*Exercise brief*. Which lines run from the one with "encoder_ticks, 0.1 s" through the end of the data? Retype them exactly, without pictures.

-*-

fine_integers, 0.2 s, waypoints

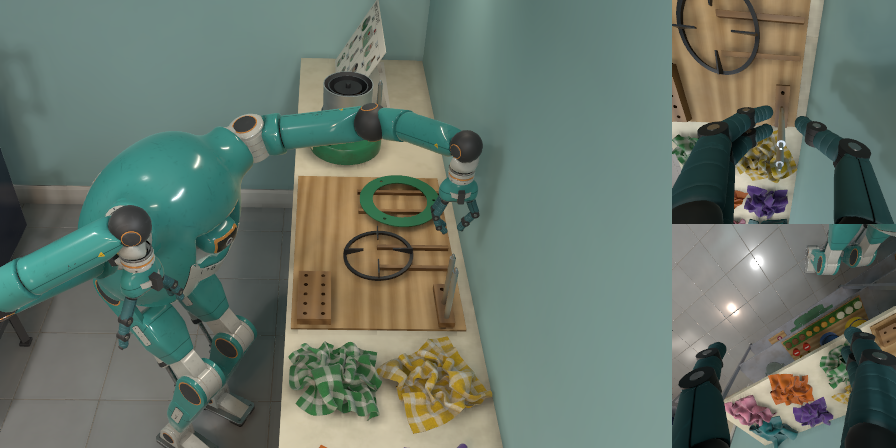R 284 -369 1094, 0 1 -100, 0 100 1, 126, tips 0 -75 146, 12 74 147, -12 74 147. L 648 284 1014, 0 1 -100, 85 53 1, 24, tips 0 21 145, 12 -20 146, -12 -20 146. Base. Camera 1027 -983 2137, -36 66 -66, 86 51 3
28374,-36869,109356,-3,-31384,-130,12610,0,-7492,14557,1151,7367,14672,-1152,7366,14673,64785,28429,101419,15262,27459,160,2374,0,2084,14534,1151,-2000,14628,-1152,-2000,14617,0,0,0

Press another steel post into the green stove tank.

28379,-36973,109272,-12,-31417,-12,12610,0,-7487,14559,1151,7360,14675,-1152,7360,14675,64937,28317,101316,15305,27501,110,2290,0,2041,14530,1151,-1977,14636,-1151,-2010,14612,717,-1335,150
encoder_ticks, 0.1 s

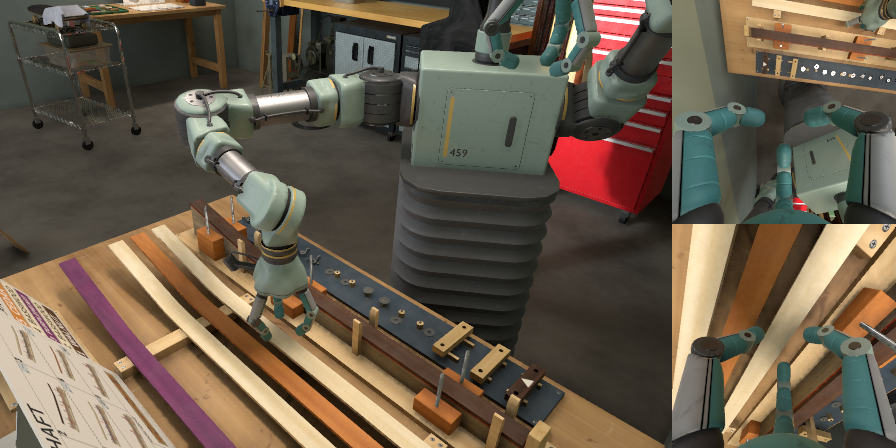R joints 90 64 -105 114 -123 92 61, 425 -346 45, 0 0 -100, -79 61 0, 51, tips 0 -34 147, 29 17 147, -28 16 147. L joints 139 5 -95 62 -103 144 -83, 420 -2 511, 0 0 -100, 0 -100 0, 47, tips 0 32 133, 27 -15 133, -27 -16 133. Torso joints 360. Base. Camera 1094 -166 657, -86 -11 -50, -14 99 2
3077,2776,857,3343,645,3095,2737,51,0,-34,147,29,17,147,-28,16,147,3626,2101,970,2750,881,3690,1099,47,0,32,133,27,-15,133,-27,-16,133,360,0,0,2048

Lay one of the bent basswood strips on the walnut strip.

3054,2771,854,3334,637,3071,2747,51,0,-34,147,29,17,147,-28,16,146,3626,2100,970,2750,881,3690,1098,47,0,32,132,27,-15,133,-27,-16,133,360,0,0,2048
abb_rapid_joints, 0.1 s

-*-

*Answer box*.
encoder_ticks, 0.1 s

R joints 90 64 -105 114 -123 92 61, 425 -346 45, 0 0 -100, -79 61 0, 51, tips 0 -34 147, 29 17 147, -28 16 147. L joints 139 5 -95 62 -103 144 -83, 420 -2 511, 0 0 -100, 0 -100 0, 47, tips 0 32 133, 27 -15 133, -27 -16 133. Torso joints 360. Base. Camera 1094 -166 657, -86 -11 -50, -14 99 2
3077,2776,857,3343,645,3095,2737,51,0,-34,147,29,17,147,-28,16,147,3626,2101,970,2750,881,3690,1099,47,0,32,133,27,-15,133,-27,-16,133,360,0,0,2048

Lay one of the bent basswood strips on the walnut strip.

3054,2771,854,3334,637,3071,2747,51,0,-34,147,29,17,147,-28,16,146,3626,2100,970,2750,881,3690,1098,47,0,32,132,27,-15,133,-27,-16,133,360,0,0,2048
abb_rapid_joints, 0.1 s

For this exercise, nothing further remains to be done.